It was such a sweet dream! And things were going so smoothly -I never even got morning sickness! But at the beginning of the third trimester my blood pressure went way up and they could no longer handle me at the birthing center because they were worried about preeclampsia. I had to transfer my care to a hospital so I started seeing the midwife team there. I was able to keep my blood pressure fairly low (in the borderline range instead of high) with lots of rest and a healthy diet. The midwives and I thought I’d still be able to do a natural birth. I had had two panic attacks just thinking about the possibility of an epidural or c-section, so I was thrilled!
But at 35 weeks my blood pressure went sky high again. They had to put me on medication to bring it down and they scheduled me for an induction at 37 weeks 5 days. The reason high blood pressure is so dangerous in pregnancy is because the blood flow isn’t able to get to the placenta and to the baby as well and it can lead to preeclampsia which causes problems with the mom’s liver and kidneys and can cause seizures which can be fatal for the mom. A little over a week before my induction my blood pressure rose again and my blood and urine test results were now showing more signs of preeclampsia. They decided it wouldn’t be safe to let me go home. They kept me at the hospital and started the process to induce me. My husband and kids were at a family reunion in Park City so I had to call them and tell them to come home early (I had driven myself to the hospital).
It was Sunday morning when I came in (36 weeks 4 days). They gave me Cytotec to soften my cervix since my body wasn’t quite ready for giving birth yet. After 4 doses, my cervix had softened but still was only dilated to a 1. Sunday night they put a balloon in my cervix to help it open up more-that was uncomfortable! By Monday morning the balloon came out and I was dilated to a 5 so they started me on Pitocin to get my contractions going. We had done a Hypnobabies home study course so I was using self hypnosis to stay relaxed and calm during labor and it was working great! Devan thought I was sleeping through the contractions.
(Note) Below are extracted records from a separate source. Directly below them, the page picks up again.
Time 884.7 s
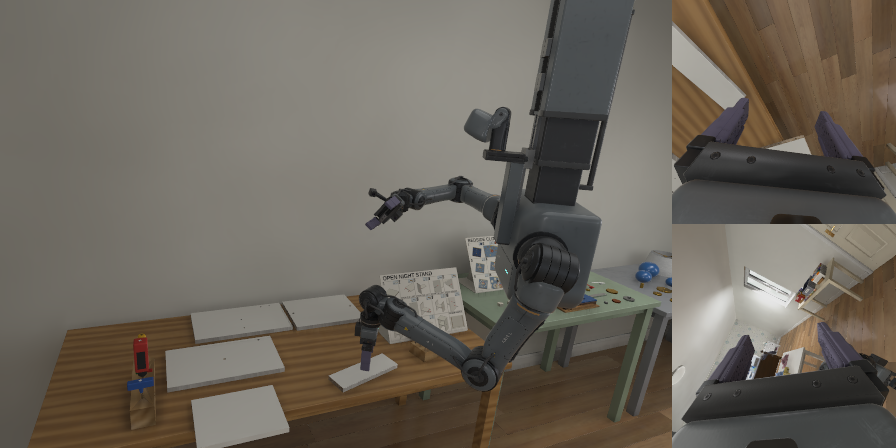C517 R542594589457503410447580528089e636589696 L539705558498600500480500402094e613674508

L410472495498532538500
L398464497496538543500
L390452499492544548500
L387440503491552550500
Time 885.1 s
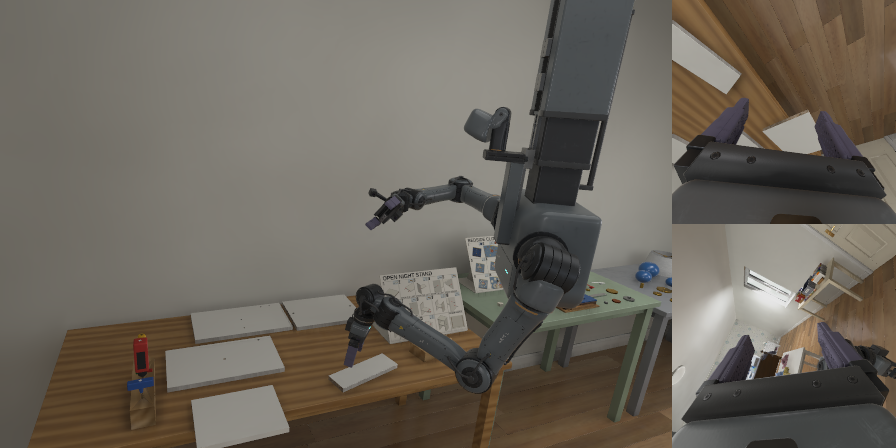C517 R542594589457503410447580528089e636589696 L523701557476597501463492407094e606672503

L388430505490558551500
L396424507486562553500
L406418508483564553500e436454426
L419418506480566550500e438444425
Sometime on Monday my water broke. The nurses didn’t believe me until the midwife did the next cervical exam and confirmed that I was right. Contractions continued but I wasn’t really progressing. The midwife suggested I get up and sit on the birthing ball for a while and go for a walk as well. It was so nice to get out of bed! But when I came back, my blood pressure had gone sky high again. They were worried about seizures so they put me on Magnesium Sulfate through my IV. It was horrible! The second it started flowing into me I felt like my whole body was on fire -I was so hot! They also had to put in a catheter because they have to monitor the urine output closely when you’re on the mag.
At this point, they were still calling it an unmedicated birth, which I thought was hysterical because I had been given several medications. They talked to me about an epidural because they said it can lower blood pressure, but I told them no. I have a serious phobia of needles and was having a hard enough time with the IV and the frequent blood draws, I definitely couldn’t handle an epidural.ย The pain wasn’t bad for me, thanks to the self hypnosis, and I was sure it wouldn’t help my blood pressure unless it also numbed my brain. I told them the only thing that scared me more than a c-section was an epidural.
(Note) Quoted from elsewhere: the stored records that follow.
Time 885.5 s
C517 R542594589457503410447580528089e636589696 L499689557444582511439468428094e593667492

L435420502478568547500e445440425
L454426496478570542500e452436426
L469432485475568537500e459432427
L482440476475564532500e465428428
Labor continued, but I wasn’t progressing much and my baby’s heart rate started to drop after every contraction. They put me on oxygen to see if that would help and they kept moving me to different positions to see if they could get his heart rate to stay up. Nothing worked so they told me I would need a c-section for my baby’s safety. I was devastated and terrified! But I didn’t want to take any chances so I agreed to it.
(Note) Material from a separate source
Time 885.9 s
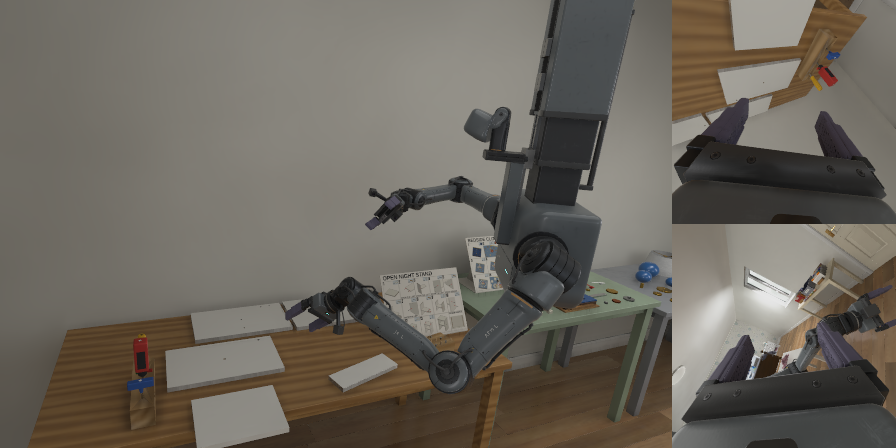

They took me off the Pitocin to stop the labor so Darius’ heart rate could go back to normal before the surgery. About an hour and a half later, they came and got me for surgery prep. They had to give me an epidural first to numb me for surgery. It was awful! I could feel it going in and it hurt! Then everything went numb and I could no longer control my own body. They put me on the table for surgery and I felt like I was going to vomit so Devan had to hold a barf bag by my mouth and an alcohol wipe by my nose so I couldn’t smell anything. My upper body was shaking so bad through the whole surgery that my arms were falling off the table.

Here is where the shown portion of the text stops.